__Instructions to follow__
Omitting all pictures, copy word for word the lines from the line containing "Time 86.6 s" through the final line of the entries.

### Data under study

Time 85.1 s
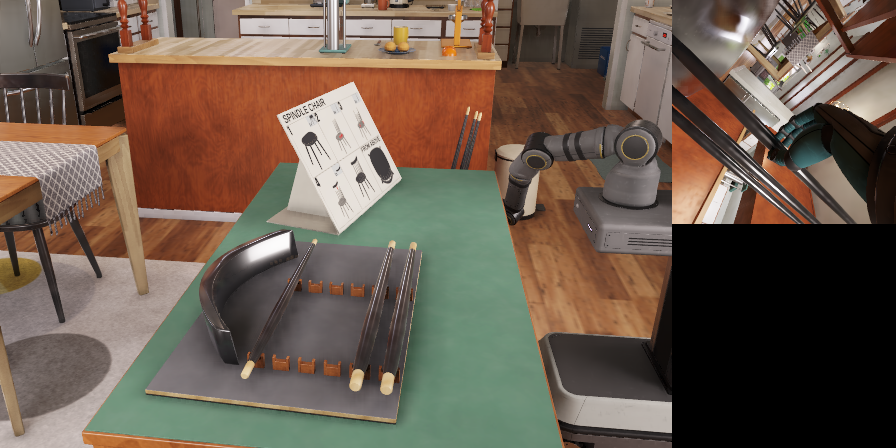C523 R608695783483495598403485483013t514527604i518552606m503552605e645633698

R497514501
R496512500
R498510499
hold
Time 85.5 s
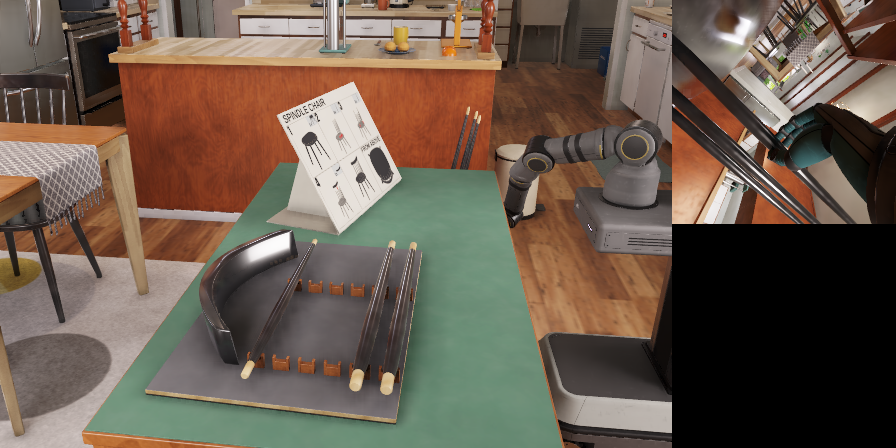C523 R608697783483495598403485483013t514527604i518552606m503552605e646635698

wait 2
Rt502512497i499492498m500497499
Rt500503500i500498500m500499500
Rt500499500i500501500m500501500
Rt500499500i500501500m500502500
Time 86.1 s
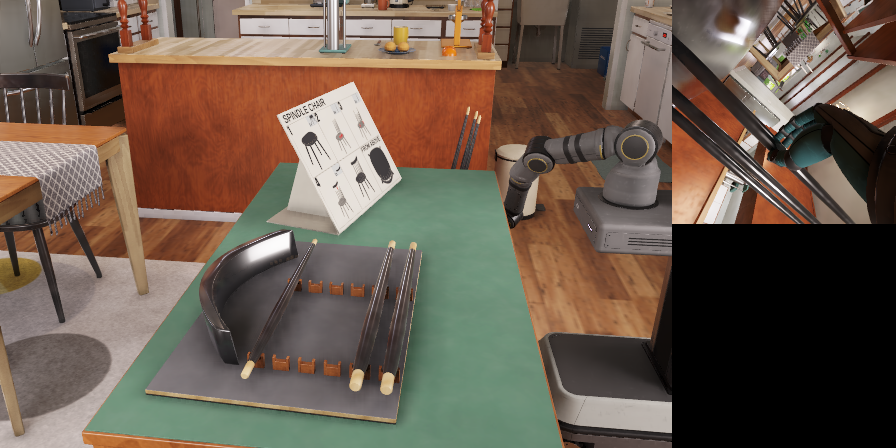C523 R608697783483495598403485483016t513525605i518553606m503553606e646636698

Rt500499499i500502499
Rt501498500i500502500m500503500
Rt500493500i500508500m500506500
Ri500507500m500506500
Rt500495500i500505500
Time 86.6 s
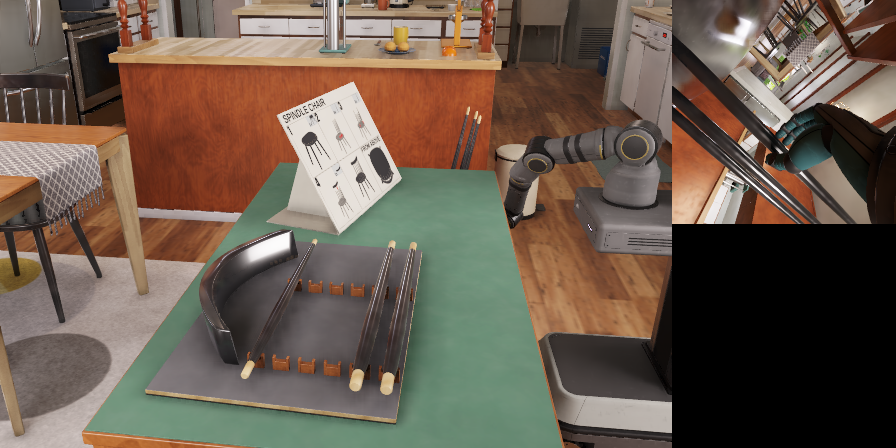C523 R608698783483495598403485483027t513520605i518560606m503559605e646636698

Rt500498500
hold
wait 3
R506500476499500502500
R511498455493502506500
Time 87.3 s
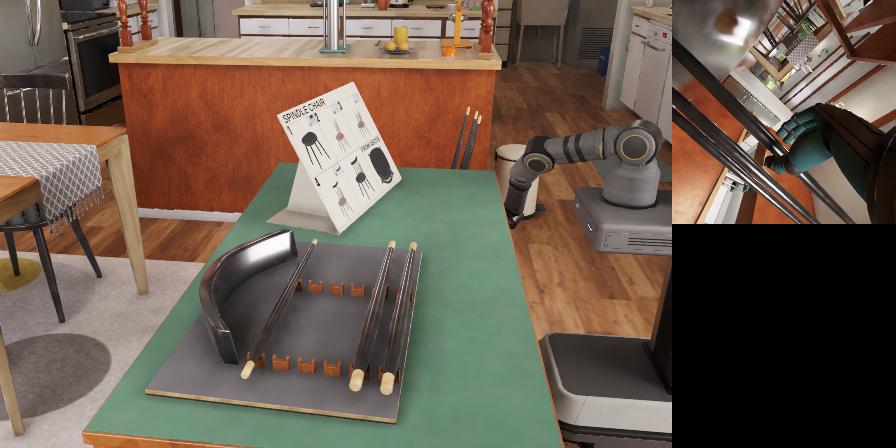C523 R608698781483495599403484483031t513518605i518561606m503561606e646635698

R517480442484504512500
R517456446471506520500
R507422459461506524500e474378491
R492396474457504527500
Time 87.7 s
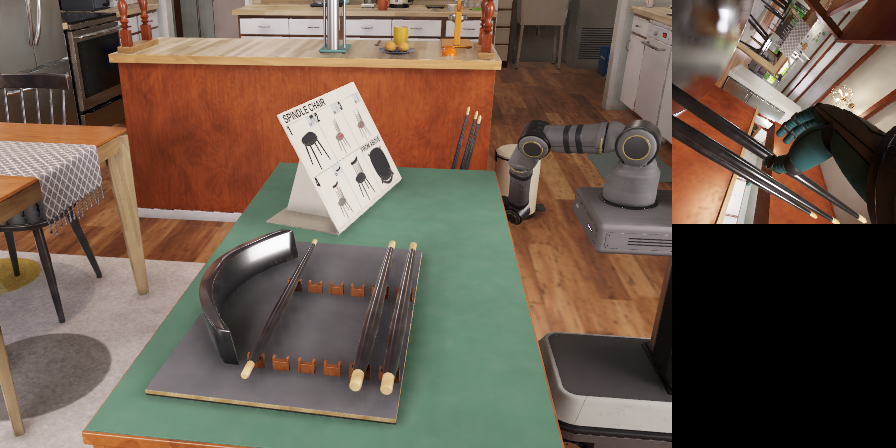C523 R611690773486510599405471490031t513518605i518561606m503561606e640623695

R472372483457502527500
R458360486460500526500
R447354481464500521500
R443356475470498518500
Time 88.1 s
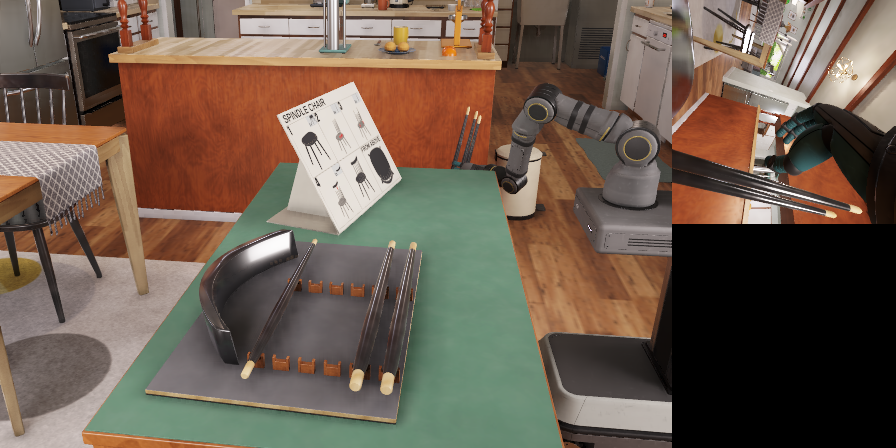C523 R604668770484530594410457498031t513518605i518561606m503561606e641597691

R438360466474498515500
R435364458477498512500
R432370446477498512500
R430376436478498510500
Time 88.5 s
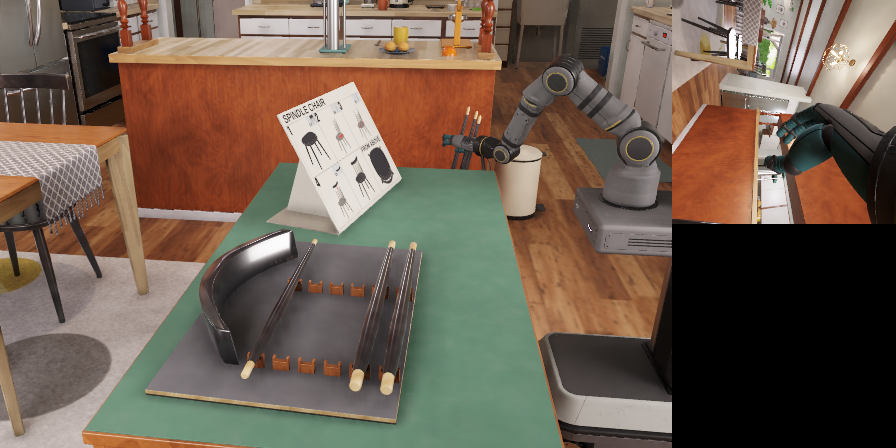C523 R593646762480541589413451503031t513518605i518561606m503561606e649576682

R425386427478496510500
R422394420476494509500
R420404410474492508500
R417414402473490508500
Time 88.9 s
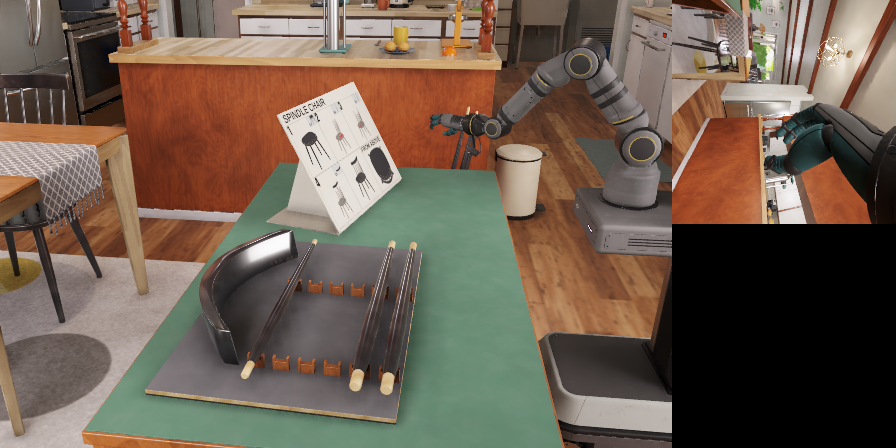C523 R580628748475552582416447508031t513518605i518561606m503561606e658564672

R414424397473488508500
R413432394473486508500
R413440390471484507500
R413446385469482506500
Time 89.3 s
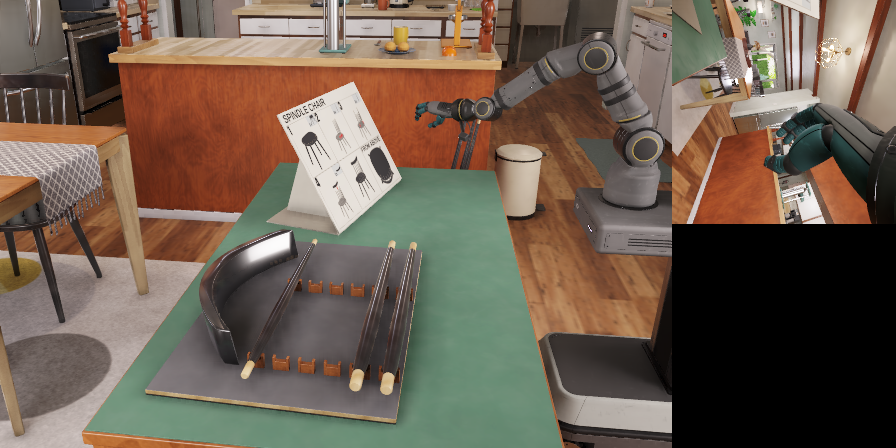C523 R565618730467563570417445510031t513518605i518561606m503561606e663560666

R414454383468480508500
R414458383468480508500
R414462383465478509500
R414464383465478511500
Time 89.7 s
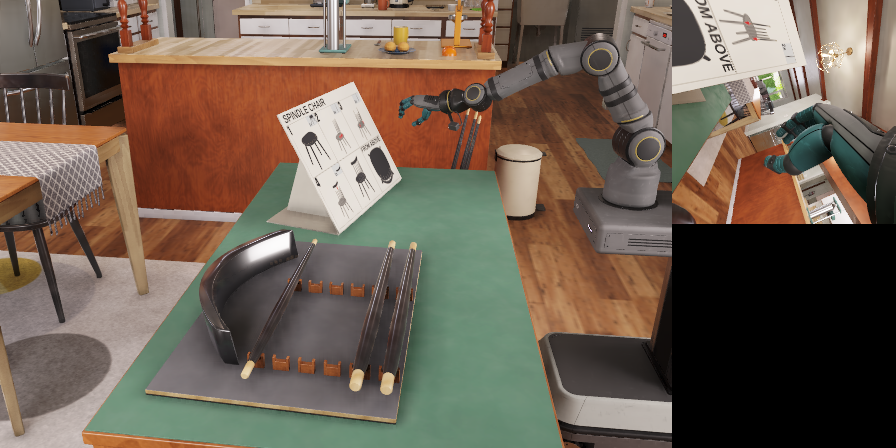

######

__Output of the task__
Time 86.6 s
C523 R608698783483495598403485483027t513520605i518560606m503559605e646636698

Rt500498500
hold
wait 3
R506500476499500502500
R511498455493502506500
Time 87.3 s
C523 R608698781483495599403484483031t513518605i518561606m503561606e646635698

R517480442484504512500
R517456446471506520500
R507422459461506524500e474378491
R492396474457504527500
Time 87.7 s
C523 R611690773486510599405471490031t513518605i518561606m503561606e640623695

R472372483457502527500
R458360486460500526500
R447354481464500521500
R443356475470498518500
Time 88.1 s
C523 R604668770484530594410457498031t513518605i518561606m503561606e641597691

R438360466474498515500
R435364458477498512500
R432370446477498512500
R430376436478498510500
Time 88.5 s
C523 R593646762480541589413451503031t513518605i518561606m503561606e649576682

R425386427478496510500
R422394420476494509500
R420404410474492508500
R417414402473490508500
Time 88.9 s
C523 R580628748475552582416447508031t513518605i518561606m503561606e658564672

R414424397473488508500
R413432394473486508500
R413440390471484507500
R413446385469482506500
Time 89.3 s
C523 R565618730467563570417445510031t513518605i518561606m503561606e663560666

R414454383468480508500
R414458383468480508500
R414462383465478509500
R414464383465478511500
Time 89.7 s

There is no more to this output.